Title: Robot Technology and the Future

Abstract: World wide, various types of intelligent service robots are being developed and integrated into human environments. In addition, many people expect these robots will be living together with mankind at work or home in the foreseeable future. Nevertheless, many people have a pessimistic point of view that the ultimate form of robot would be impossible to realize technologically. And the technology level required to accomplish a task given by the user is very different according to the application requirement. Some simple task may be achieved by simple robotic technology but some others are may not. This means that commercial realization of service robotics strongly depends on the gap between market requirement and the technology level available. This talk will also mention the history of robot development and application of robotics in the various fields

Biography: Prof. Jun Ho Oh received his B.S. and M.S. degree from Yonsei University, Seoul, Korea in 1977 and 1979, and a Ph.D. degree in mechanical engineering in the field of automatic control at U.C. Berkeley in 1985. He is now a distinguished professor of mechanical engineering and the director of Humanoid robot research center (Hubo Lab) at Korea Advanced Institute of Science and Technology (KAIST).
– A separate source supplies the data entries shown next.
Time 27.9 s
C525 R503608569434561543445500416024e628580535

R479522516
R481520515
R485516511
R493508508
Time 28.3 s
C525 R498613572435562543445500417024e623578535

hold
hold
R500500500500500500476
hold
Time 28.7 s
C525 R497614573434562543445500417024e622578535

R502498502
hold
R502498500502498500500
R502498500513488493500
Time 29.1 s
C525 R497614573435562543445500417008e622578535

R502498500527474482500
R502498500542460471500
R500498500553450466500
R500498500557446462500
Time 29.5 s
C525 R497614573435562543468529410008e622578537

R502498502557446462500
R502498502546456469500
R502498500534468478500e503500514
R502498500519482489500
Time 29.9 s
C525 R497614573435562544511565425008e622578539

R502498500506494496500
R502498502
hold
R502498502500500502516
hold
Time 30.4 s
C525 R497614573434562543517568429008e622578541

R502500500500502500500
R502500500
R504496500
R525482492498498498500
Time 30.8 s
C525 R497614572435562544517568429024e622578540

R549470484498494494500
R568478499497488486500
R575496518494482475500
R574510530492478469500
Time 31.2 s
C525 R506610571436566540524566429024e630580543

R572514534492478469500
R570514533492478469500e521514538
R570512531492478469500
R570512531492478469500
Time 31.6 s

He has performed many industry and government research projects in motion control, sensors, microprocessor applications, and robotics. He is especially interested in mechatronics and system integration. In the last ten years, he completed unique humanoid robot series KHR-1, KHR-2, Hubo, Hubo 2, DRC- Hubo and DRC-Hubo+ and developed Albert Hubo and Hubo FX-1. He is currently working on improving the performance of humanoid robots for faster and more stable walking, robust robot system integration and lightweight design.